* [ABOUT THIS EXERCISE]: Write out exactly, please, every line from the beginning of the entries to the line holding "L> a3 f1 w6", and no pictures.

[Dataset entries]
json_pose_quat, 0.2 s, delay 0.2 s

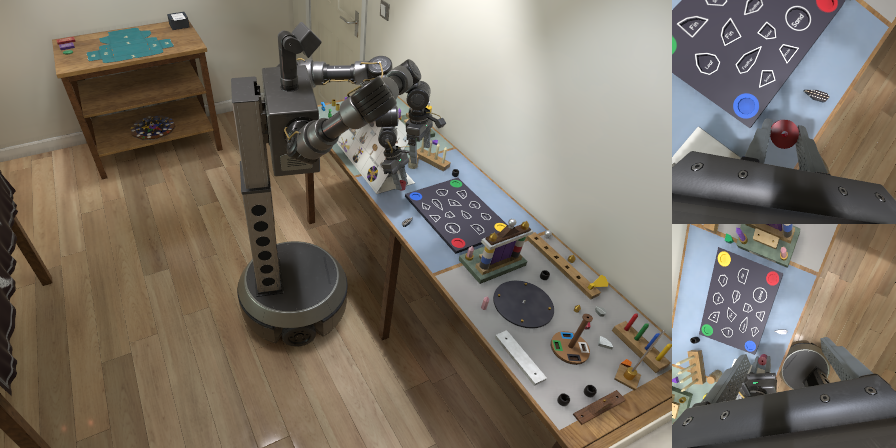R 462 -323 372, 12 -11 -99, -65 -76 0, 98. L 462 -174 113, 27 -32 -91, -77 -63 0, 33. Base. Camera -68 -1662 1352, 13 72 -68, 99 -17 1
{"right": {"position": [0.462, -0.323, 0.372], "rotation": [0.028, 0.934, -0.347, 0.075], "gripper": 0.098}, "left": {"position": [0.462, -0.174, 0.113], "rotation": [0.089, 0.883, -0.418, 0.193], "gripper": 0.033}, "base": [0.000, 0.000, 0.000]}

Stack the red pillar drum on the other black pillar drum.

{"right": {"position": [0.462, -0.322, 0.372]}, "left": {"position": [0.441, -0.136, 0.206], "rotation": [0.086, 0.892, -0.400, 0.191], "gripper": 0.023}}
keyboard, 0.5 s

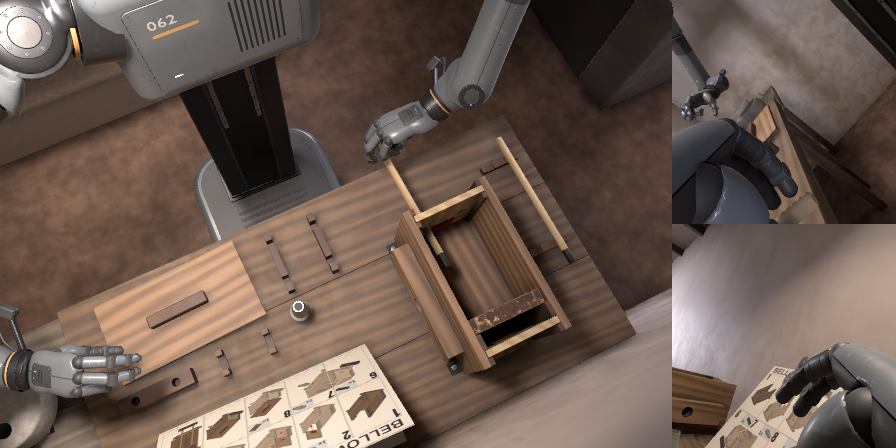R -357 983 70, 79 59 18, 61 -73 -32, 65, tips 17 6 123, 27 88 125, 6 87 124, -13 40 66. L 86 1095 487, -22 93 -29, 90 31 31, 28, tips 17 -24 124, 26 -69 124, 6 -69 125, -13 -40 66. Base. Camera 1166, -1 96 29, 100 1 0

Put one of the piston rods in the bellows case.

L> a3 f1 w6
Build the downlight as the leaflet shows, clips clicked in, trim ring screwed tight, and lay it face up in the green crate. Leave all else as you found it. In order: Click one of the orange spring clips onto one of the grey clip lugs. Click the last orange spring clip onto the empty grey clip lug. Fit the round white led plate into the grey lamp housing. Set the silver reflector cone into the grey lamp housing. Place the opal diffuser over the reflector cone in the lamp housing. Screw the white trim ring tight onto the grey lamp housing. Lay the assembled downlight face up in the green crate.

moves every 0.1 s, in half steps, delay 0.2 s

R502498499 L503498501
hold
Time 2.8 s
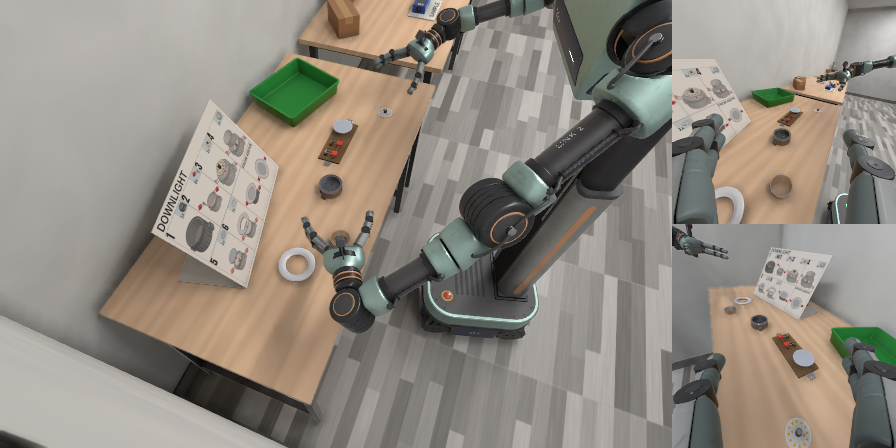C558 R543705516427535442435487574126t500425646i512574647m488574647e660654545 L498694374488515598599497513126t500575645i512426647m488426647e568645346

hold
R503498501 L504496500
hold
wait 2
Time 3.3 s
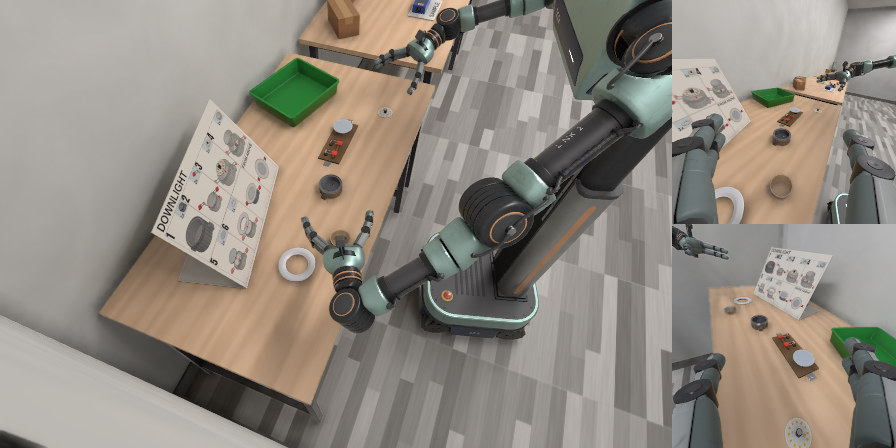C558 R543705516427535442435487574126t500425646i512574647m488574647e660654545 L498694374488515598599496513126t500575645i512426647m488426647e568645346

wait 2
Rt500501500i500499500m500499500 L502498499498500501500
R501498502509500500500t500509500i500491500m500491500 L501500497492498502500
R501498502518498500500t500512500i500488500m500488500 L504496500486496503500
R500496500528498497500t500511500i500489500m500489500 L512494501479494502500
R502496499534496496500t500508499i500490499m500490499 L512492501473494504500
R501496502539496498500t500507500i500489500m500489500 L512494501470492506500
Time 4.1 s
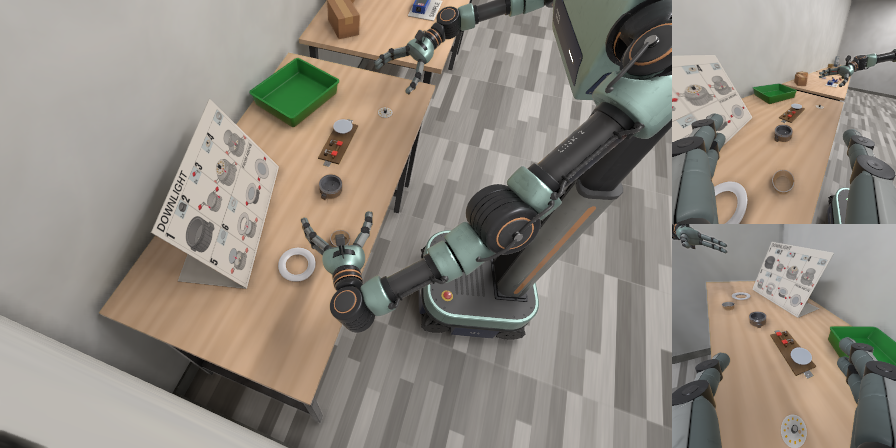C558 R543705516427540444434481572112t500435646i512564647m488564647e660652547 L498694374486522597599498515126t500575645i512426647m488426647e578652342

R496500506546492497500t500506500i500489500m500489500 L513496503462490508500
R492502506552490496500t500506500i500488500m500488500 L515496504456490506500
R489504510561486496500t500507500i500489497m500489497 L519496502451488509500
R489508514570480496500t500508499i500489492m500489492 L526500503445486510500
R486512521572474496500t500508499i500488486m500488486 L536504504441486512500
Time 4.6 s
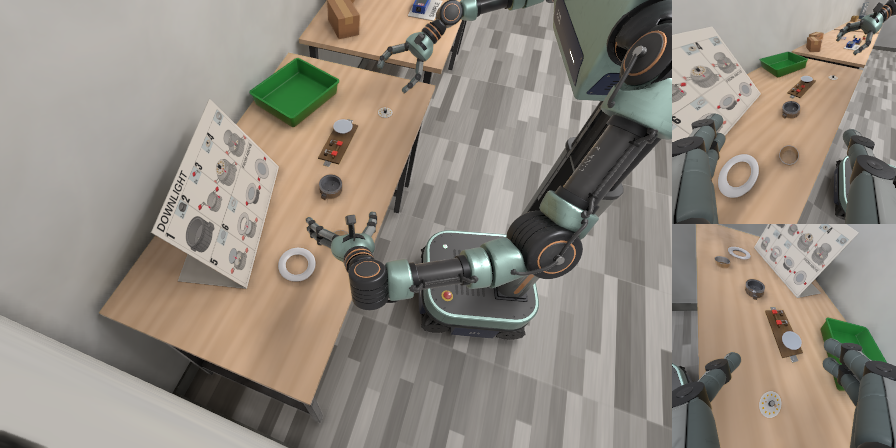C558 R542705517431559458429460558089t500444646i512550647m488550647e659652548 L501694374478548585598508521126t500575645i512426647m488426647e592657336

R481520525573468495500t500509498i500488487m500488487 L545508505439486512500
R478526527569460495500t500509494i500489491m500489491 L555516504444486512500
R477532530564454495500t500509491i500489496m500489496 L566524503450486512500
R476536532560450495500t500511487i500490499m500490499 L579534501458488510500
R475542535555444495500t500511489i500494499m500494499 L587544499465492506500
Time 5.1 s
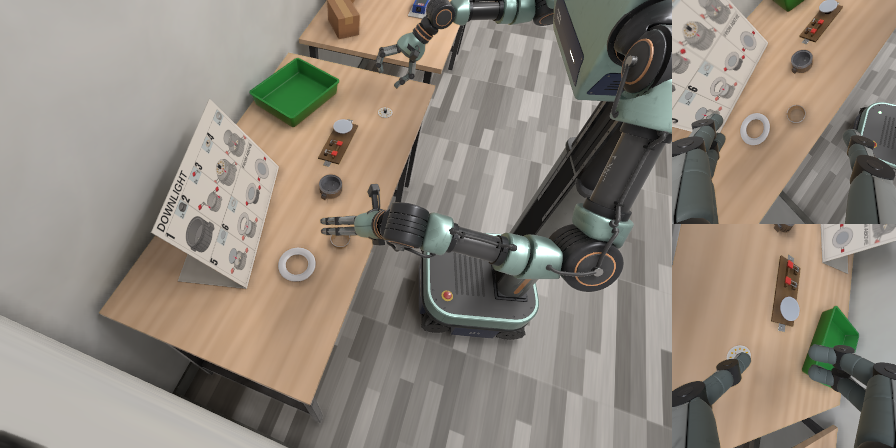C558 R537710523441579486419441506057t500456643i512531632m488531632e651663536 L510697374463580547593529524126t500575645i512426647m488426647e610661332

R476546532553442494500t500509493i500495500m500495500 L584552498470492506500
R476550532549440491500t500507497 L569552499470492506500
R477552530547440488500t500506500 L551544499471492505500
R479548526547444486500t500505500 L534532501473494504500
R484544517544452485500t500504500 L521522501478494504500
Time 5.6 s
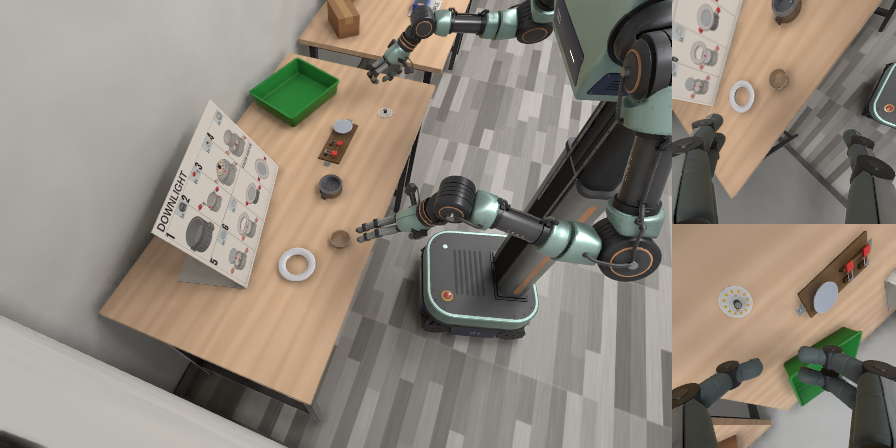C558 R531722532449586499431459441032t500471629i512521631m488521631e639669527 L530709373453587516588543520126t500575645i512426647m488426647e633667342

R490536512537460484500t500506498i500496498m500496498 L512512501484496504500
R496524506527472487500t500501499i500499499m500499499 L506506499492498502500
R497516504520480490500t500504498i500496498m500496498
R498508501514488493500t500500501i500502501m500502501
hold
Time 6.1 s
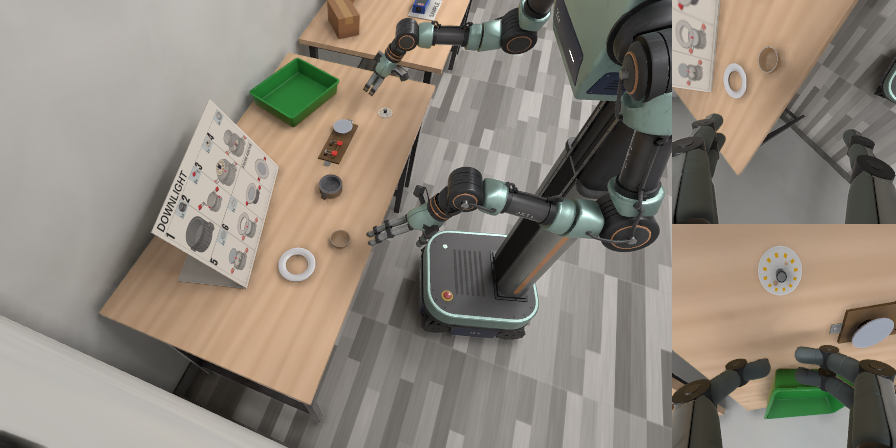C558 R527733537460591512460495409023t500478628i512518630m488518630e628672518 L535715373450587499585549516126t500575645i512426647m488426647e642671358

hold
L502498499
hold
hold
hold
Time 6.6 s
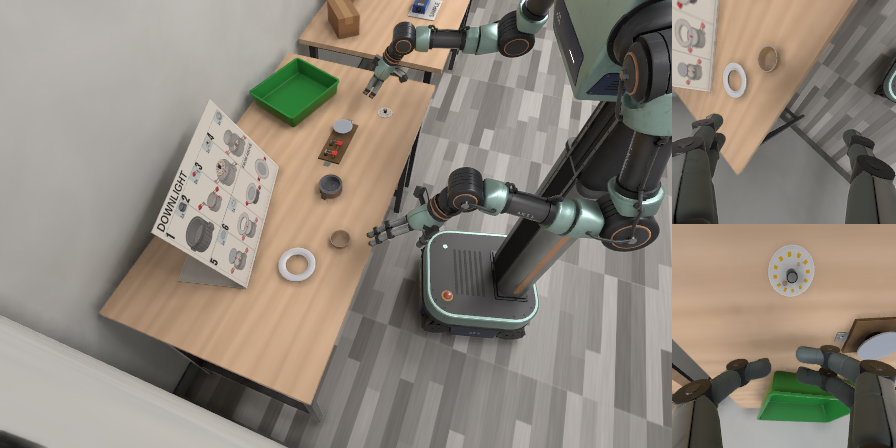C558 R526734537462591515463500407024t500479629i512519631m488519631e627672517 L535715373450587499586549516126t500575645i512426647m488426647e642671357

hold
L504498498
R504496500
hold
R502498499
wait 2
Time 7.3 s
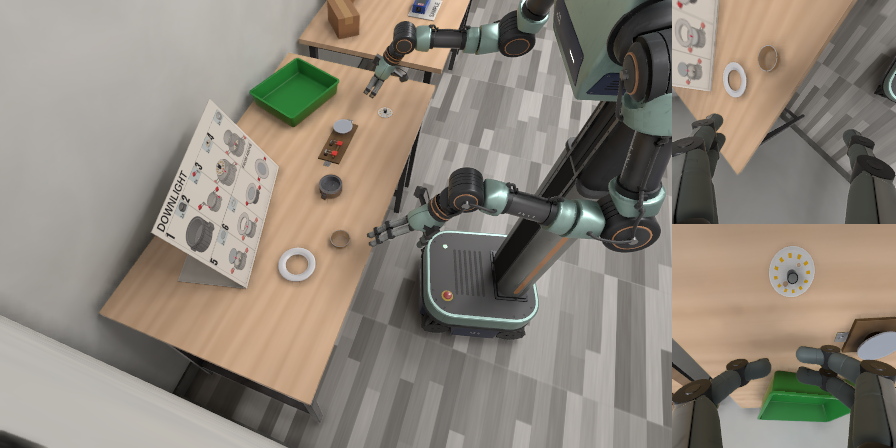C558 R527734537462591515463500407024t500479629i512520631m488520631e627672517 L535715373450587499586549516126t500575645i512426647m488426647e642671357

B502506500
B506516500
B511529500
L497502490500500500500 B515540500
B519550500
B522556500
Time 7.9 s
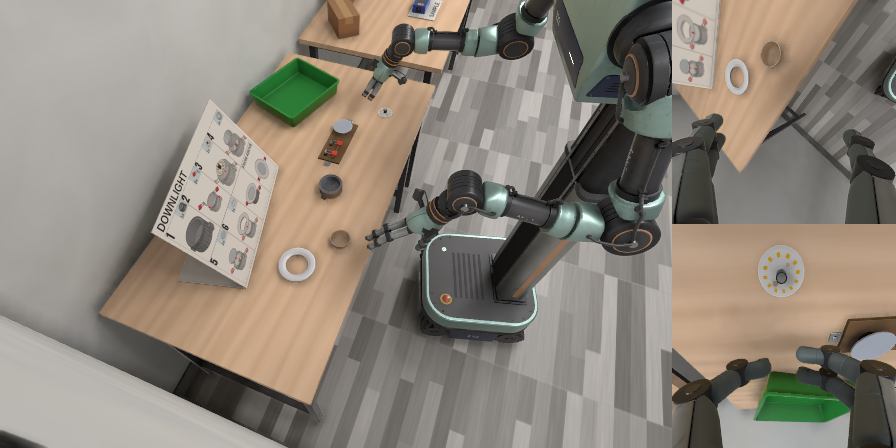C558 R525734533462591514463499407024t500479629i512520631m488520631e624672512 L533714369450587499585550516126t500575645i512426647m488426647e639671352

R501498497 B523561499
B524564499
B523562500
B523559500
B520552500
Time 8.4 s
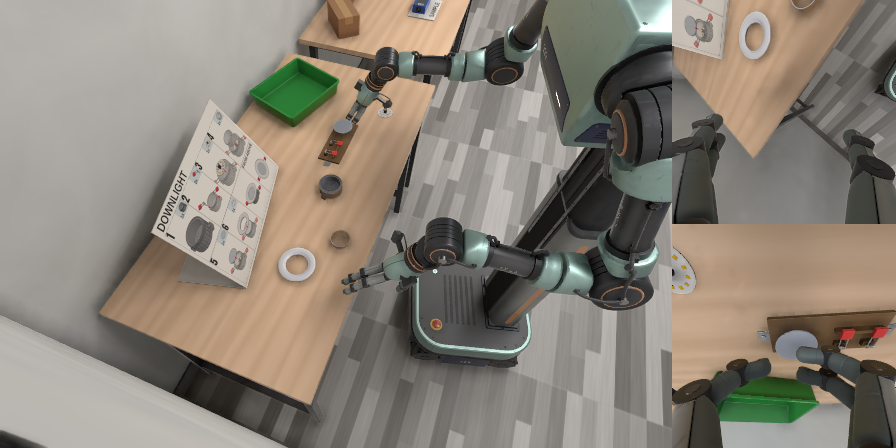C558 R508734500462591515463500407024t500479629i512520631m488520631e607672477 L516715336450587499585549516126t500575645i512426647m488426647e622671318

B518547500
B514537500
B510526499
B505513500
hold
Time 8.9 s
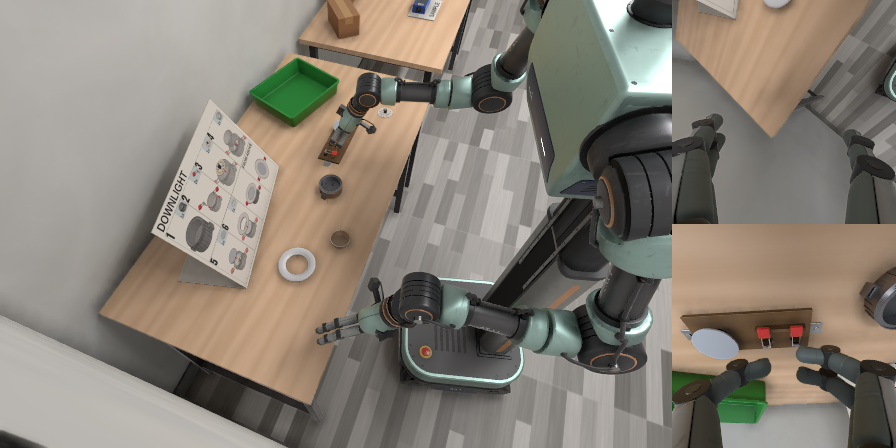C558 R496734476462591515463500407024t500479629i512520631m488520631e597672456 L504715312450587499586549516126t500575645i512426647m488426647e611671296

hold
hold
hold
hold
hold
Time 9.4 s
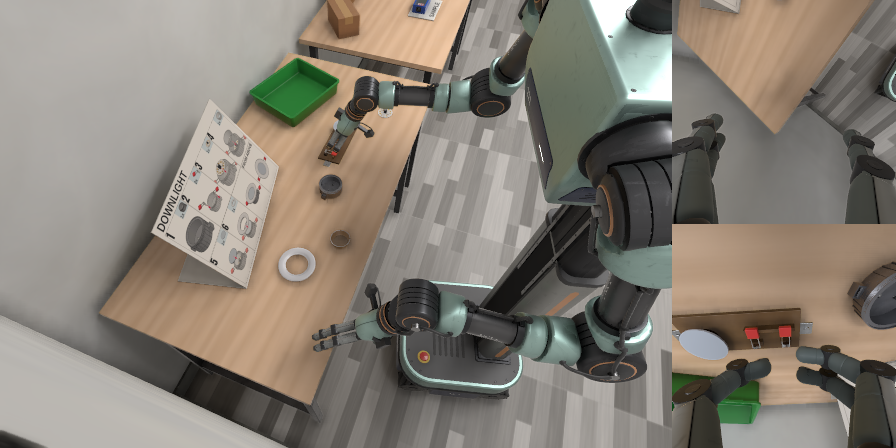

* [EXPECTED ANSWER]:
json_pose_quat, 0.2 s, delay 0.2 s

R 462 -323 372, 12 -11 -99, -65 -76 0, 98. L 462 -174 113, 27 -32 -91, -77 -63 0, 33. Base. Camera -68 -1662 1352, 13 72 -68, 99 -17 1
{"right": {"position": [0.462, -0.323, 0.372], "rotation": [0.028, 0.934, -0.347, 0.075], "gripper": 0.098}, "left": {"position": [0.462, -0.174, 0.113], "rotation": [0.089, 0.883, -0.418, 0.193], "gripper": 0.033}, "base": [0.000, 0.000, 0.000]}

Stack the red pillar drum on the other black pillar drum.

{"right": {"position": [0.462, -0.322, 0.372]}, "left": {"position": [0.441, -0.136, 0.206], "rotation": [0.086, 0.892, -0.400, 0.191], "gripper": 0.023}}
keyboard, 0.5 s

R -357 983 70, 79 59 18, 61 -73 -32, 65, tips 17 6 123, 27 88 125, 6 87 124, -13 40 66. L 86 1095 487, -22 93 -29, 90 31 31, 28, tips 17 -24 124, 26 -69 124, 6 -69 125, -13 -40 66. Base. Camera 1166, -1 96 29, 100 1 0

Put one of the piston rods in the bellows case.

L> a3 f1 w6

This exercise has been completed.